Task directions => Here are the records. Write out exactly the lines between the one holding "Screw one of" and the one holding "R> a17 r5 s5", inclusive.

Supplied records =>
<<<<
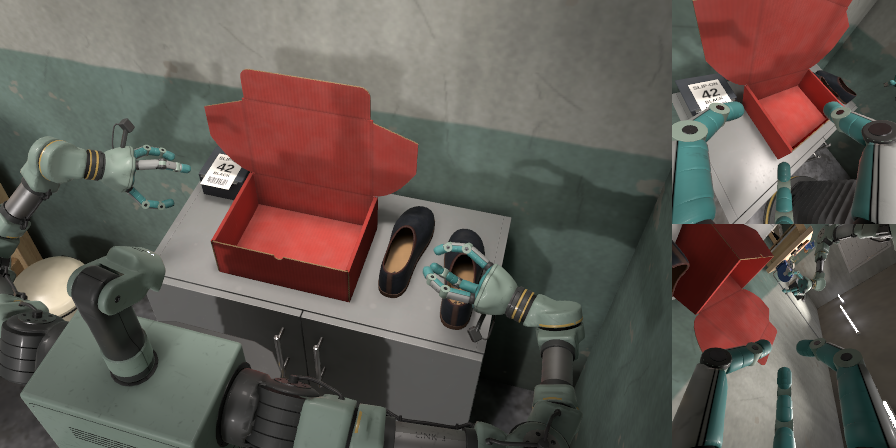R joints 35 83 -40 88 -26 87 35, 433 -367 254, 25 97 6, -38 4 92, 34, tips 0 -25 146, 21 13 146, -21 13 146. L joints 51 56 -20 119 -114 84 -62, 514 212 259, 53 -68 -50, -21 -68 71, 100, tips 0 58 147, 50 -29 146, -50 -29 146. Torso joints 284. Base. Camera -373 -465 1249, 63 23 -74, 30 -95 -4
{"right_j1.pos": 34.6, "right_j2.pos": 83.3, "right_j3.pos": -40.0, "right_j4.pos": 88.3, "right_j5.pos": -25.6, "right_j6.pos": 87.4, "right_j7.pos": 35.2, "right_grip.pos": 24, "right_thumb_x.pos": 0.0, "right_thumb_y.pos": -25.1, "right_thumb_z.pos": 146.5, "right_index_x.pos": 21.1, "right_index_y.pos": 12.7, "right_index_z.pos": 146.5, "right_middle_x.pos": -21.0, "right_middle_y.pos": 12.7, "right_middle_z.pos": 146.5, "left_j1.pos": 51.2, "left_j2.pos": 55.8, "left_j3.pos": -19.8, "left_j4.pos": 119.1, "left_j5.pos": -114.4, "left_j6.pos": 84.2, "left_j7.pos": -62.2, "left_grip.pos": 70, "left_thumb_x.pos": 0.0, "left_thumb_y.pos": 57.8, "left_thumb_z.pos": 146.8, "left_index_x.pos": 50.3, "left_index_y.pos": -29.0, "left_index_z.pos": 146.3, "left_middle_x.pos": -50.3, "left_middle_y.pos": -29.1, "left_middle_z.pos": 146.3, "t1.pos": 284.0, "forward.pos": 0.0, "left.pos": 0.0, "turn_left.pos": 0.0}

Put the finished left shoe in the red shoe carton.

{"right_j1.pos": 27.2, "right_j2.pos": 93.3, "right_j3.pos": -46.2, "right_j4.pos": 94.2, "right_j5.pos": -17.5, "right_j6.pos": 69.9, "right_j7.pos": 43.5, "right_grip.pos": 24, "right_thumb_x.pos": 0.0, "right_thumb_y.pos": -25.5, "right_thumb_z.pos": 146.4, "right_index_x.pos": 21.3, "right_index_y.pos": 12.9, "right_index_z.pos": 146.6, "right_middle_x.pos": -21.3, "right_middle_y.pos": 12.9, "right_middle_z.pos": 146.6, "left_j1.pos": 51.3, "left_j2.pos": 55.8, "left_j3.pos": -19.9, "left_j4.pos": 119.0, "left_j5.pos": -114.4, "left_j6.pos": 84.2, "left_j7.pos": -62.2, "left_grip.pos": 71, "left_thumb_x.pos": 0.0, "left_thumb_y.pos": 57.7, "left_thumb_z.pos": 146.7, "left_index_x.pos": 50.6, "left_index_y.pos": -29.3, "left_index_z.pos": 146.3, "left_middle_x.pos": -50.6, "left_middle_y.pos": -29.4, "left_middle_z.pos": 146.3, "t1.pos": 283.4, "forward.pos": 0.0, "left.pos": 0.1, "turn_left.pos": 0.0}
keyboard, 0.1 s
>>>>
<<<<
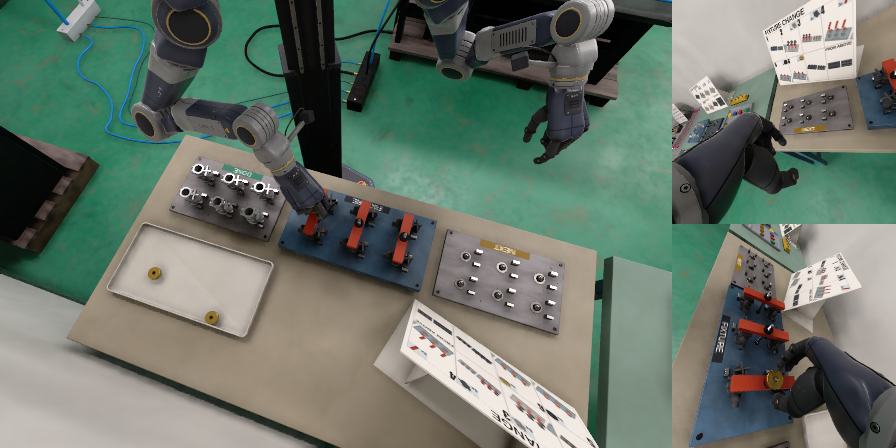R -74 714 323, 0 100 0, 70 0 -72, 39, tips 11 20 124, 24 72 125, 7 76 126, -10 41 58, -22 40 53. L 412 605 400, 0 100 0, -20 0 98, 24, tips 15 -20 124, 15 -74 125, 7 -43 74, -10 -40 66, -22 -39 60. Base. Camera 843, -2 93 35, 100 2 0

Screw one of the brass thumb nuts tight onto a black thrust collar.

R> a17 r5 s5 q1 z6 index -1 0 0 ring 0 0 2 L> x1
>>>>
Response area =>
Screw one of the brass thumb nuts tight onto a black thrust collar.

R> a17 r5 s5 q1 z6 index -1 0 0 ring 0 0 2 L> x1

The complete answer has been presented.